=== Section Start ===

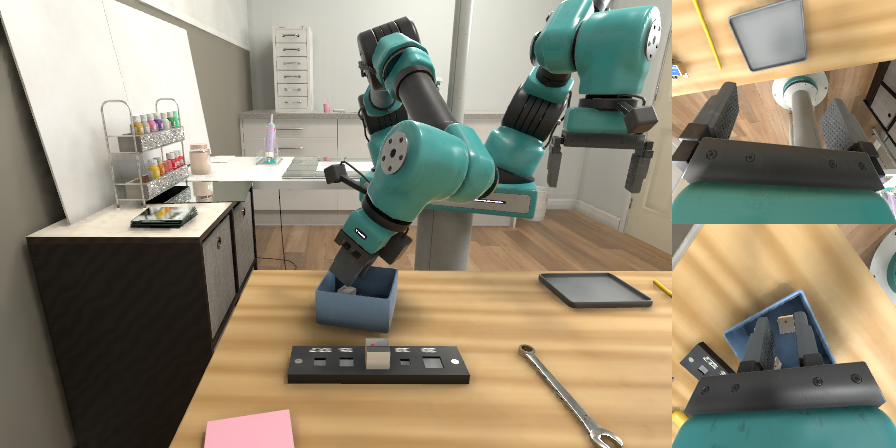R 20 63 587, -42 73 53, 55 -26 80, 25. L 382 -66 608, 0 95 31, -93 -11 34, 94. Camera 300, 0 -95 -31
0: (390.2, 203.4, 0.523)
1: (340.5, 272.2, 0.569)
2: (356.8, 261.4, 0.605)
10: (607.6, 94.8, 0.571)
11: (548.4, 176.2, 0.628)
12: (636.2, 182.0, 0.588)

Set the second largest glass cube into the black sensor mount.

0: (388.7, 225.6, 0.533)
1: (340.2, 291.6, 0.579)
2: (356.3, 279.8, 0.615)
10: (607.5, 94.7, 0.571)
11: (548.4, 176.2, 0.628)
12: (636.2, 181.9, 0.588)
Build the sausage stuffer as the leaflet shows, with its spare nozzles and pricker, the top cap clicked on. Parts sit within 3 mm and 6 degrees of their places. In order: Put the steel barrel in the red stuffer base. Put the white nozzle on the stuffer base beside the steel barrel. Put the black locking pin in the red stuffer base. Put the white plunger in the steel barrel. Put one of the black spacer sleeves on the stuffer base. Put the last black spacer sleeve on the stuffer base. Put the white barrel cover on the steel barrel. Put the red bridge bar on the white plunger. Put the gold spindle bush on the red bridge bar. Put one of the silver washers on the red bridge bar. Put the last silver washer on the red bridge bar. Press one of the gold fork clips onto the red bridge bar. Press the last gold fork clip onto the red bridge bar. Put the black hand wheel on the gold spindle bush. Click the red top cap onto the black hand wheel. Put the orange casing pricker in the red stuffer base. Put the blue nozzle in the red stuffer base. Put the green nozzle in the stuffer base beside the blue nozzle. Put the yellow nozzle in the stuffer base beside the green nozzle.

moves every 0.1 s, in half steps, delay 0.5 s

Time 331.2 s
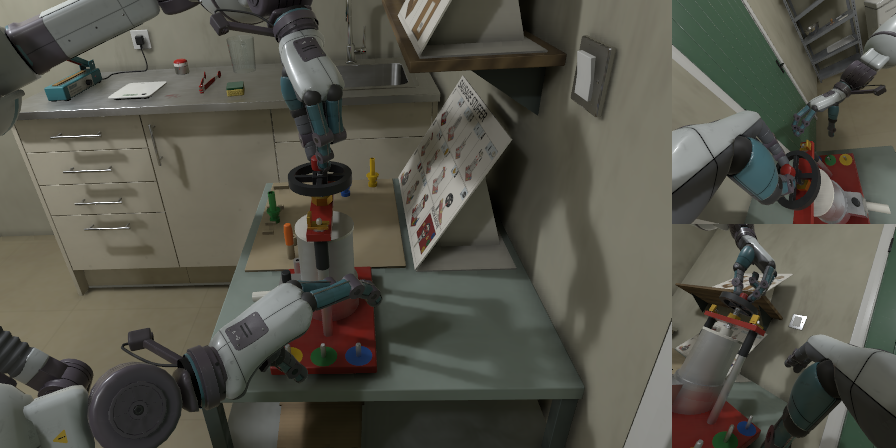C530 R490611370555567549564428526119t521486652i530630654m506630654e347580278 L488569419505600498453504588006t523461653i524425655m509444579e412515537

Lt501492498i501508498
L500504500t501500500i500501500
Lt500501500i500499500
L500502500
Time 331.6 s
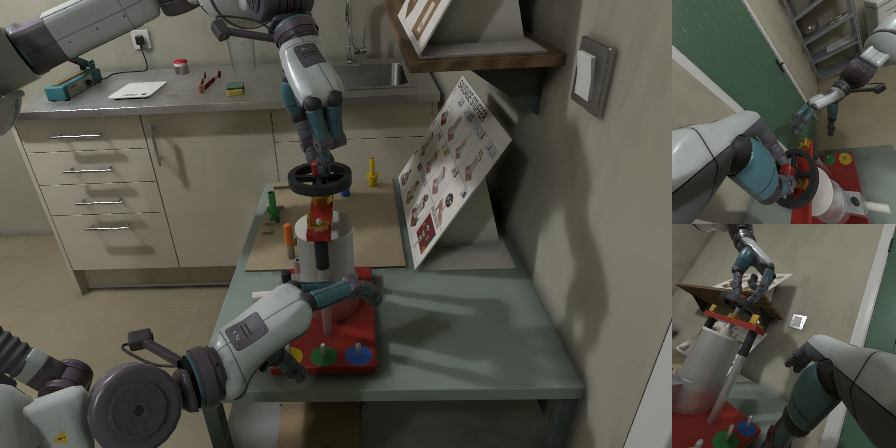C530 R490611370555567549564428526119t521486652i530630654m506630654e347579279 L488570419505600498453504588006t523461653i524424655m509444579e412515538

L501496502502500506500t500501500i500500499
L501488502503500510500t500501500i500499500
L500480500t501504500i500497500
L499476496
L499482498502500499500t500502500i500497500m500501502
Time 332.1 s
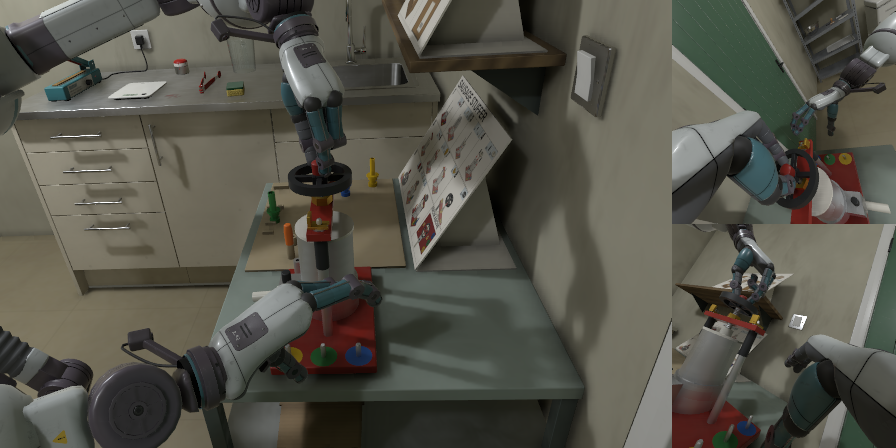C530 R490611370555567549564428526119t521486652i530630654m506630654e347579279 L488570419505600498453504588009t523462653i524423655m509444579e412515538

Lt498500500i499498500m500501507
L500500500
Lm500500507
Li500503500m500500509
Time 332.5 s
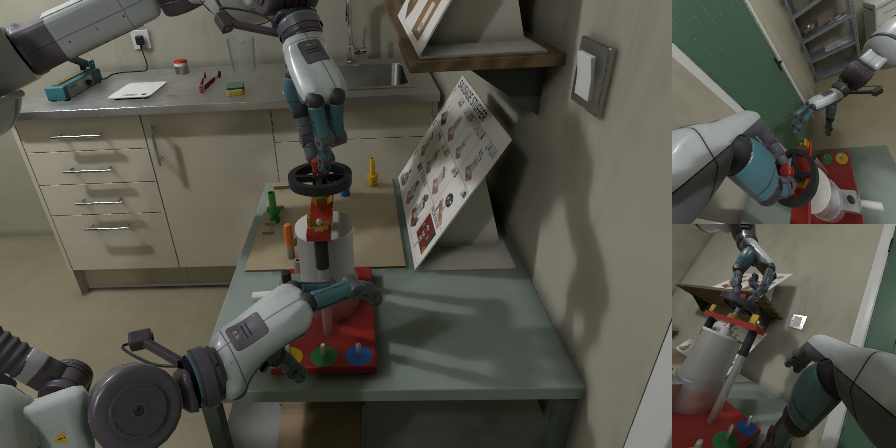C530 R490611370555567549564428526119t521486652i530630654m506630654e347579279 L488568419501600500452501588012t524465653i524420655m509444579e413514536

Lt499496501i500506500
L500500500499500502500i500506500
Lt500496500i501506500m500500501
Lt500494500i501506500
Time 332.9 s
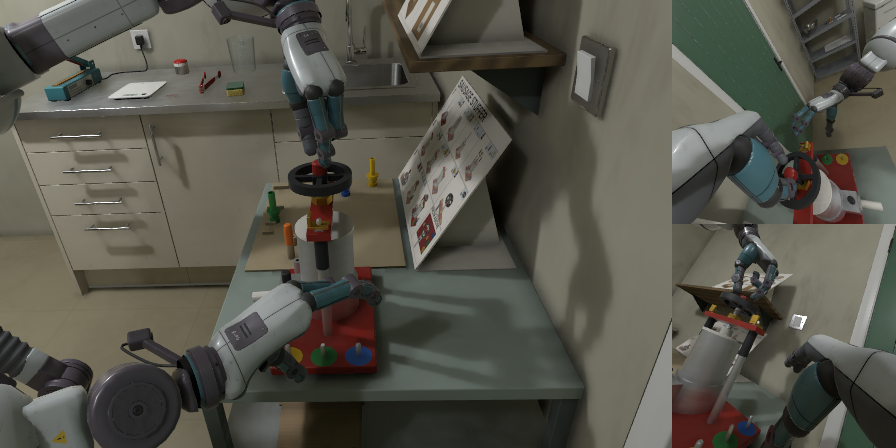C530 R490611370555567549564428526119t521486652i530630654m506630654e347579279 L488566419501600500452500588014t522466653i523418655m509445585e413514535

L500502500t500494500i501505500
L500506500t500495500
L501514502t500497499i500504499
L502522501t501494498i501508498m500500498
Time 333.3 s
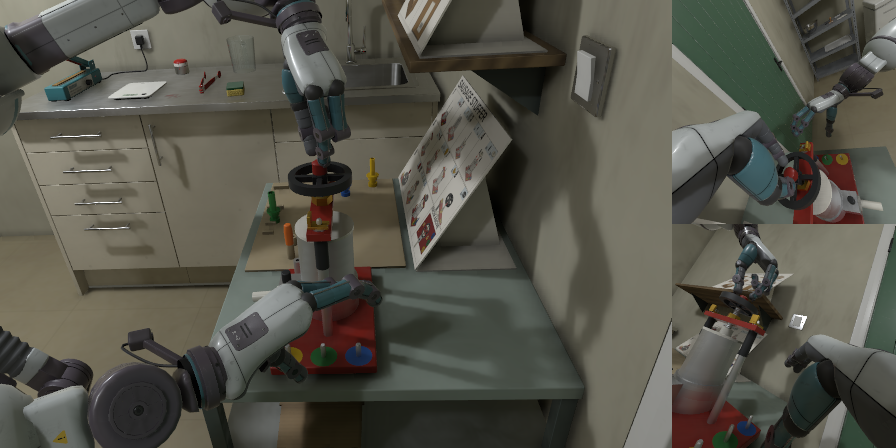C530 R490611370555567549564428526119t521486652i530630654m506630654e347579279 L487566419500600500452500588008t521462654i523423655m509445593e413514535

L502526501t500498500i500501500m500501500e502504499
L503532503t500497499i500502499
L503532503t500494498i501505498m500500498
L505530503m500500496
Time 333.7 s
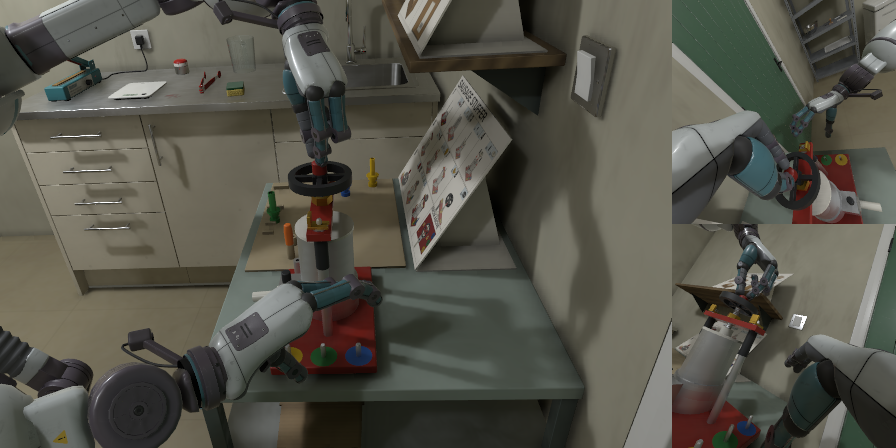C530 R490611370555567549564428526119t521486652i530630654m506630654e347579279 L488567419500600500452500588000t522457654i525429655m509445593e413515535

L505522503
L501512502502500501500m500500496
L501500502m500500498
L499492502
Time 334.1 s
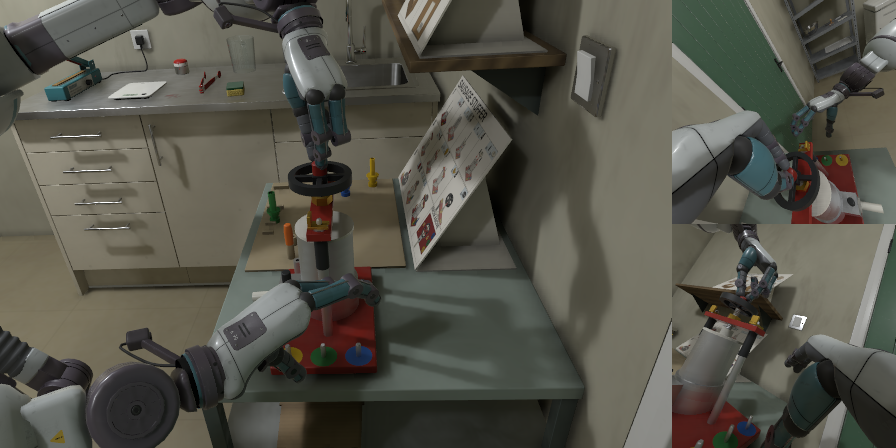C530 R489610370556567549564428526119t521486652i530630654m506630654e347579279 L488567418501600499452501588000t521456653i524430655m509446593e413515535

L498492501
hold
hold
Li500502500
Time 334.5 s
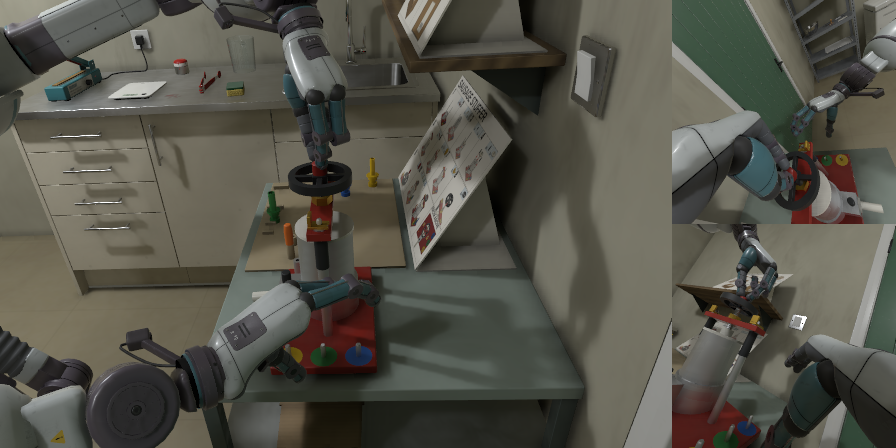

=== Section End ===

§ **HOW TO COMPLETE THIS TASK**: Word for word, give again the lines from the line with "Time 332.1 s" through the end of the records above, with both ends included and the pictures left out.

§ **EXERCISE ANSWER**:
Time 332.1 s
C530 R490611370555567549564428526119t521486652i530630654m506630654e347579279 L488570419505600498453504588009t523462653i524423655m509444579e412515538

Lt498500500i499498500m500501507
L500500500
Lm500500507
Li500503500m500500509
Time 332.5 s
C530 R490611370555567549564428526119t521486652i530630654m506630654e347579279 L488568419501600500452501588012t524465653i524420655m509444579e413514536

Lt499496501i500506500
L500500500499500502500i500506500
Lt500496500i501506500m500500501
Lt500494500i501506500
Time 332.9 s
C530 R490611370555567549564428526119t521486652i530630654m506630654e347579279 L488566419501600500452500588014t522466653i523418655m509445585e413514535

L500502500t500494500i501505500
L500506500t500495500
L501514502t500497499i500504499
L502522501t501494498i501508498m500500498
Time 333.3 s
C530 R490611370555567549564428526119t521486652i530630654m506630654e347579279 L487566419500600500452500588008t521462654i523423655m509445593e413514535

L502526501t500498500i500501500m500501500e502504499
L503532503t500497499i500502499
L503532503t500494498i501505498m500500498
L505530503m500500496
Time 333.7 s
C530 R490611370555567549564428526119t521486652i530630654m506630654e347579279 L488567419500600500452500588000t522457654i525429655m509445593e413515535

L505522503
L501512502502500501500m500500496
L501500502m500500498
L499492502
Time 334.1 s
C530 R489610370556567549564428526119t521486652i530630654m506630654e347579279 L488567418501600499452501588000t521456653i524430655m509446593e413515535

L498492501
hold
hold
Li500502500
Time 334.5 s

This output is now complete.